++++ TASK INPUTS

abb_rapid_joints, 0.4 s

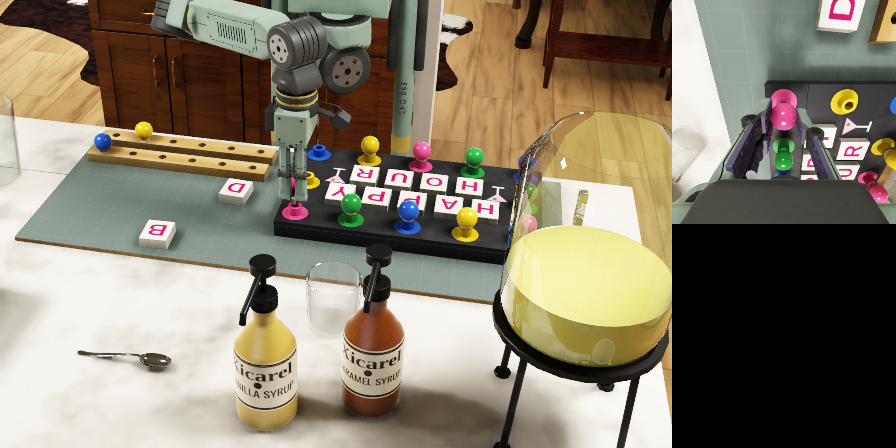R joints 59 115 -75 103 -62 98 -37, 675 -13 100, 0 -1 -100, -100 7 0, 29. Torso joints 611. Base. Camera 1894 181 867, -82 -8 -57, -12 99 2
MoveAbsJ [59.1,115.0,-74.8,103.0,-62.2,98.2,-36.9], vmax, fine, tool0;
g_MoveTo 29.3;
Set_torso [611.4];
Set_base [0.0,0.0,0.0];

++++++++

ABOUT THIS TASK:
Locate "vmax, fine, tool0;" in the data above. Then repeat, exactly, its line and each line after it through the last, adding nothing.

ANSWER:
MoveAbsJ [59.1,115.0,-74.8,103.0,-62.2,98.2,-36.9], vmax, fine, tool0;
g_MoveTo 29.3;
Set_torso [611.4];
Set_base [0.0,0.0,0.0];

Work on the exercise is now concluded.